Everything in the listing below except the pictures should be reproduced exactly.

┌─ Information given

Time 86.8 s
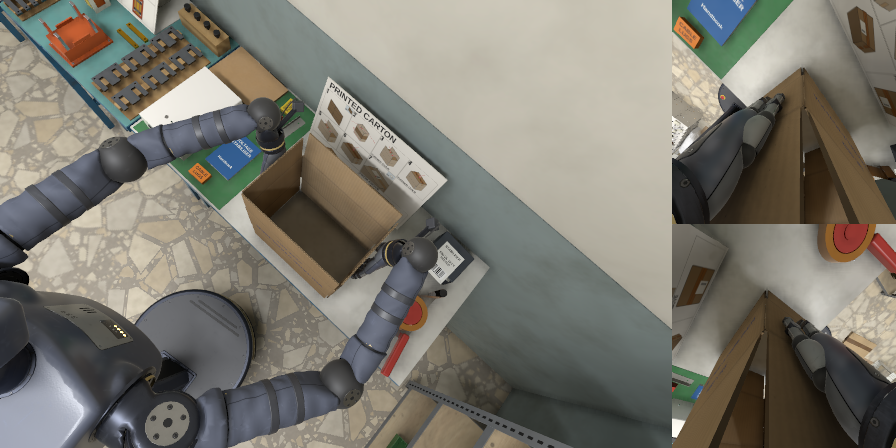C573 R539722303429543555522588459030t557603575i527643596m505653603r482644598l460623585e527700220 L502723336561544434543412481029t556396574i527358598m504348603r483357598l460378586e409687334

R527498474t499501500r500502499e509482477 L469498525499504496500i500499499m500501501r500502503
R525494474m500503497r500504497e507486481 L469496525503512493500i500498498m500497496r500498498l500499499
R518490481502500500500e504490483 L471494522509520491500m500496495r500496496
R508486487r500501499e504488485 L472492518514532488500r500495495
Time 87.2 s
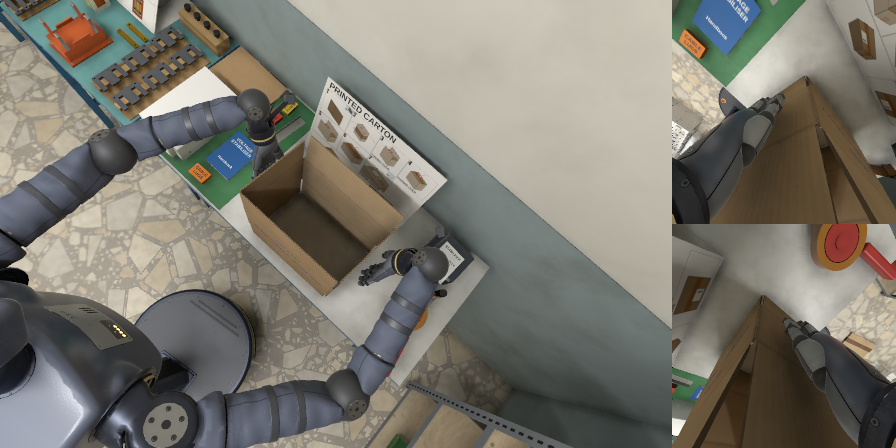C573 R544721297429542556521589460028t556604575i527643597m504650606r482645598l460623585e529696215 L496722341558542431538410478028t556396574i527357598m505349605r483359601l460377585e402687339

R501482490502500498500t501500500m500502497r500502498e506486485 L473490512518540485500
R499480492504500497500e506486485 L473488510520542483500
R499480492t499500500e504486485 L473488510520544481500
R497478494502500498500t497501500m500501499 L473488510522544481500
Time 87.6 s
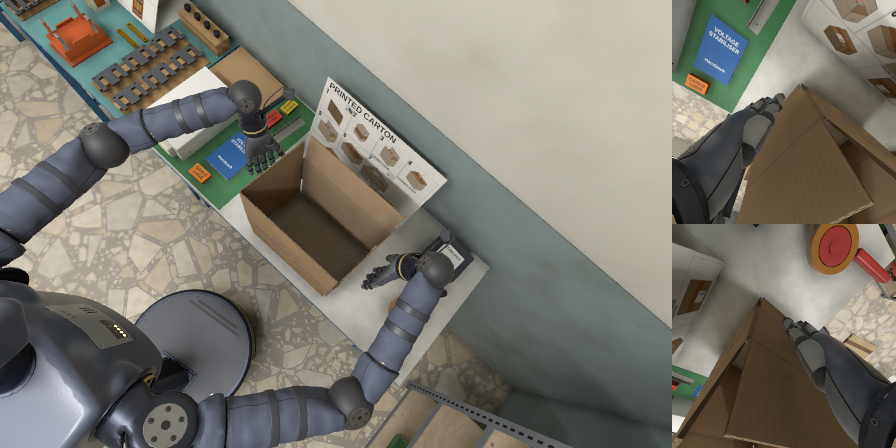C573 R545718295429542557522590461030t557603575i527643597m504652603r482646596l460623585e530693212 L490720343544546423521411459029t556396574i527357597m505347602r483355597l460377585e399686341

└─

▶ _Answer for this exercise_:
Time 86.8 s
C573 R539722303429543555522588459030t557603575i527643596m505653603r482644598l460623585e527700220 L502723336561544434543412481029t556396574i527358598m504348603r483357598l460378586e409687334

R527498474t499501500r500502499e509482477 L469498525499504496500i500499499m500501501r500502503
R525494474m500503497r500504497e507486481 L469496525503512493500i500498498m500497496r500498498l500499499
R518490481502500500500e504490483 L471494522509520491500m500496495r500496496
R508486487r500501499e504488485 L472492518514532488500r500495495
Time 87.2 s
C573 R544721297429542556521589460028t556604575i527643597m504650606r482645598l460623585e529696215 L496722341558542431538410478028t556396574i527357598m505349605r483359601l460377585e402687339

R501482490502500498500t501500500m500502497r500502498e506486485 L473490512518540485500
R499480492504500497500e506486485 L473488510520542483500
R499480492t499500500e504486485 L473488510520544481500
R497478494502500498500t497501500m500501499 L473488510522544481500
Time 87.6 s
C573 R545718295429542557522590461030t557603575i527643597m504652603r482646596l460623585e530693212 L490720343544546423521411459029t556396574i527357597m505347602r483355597l460377585e399686341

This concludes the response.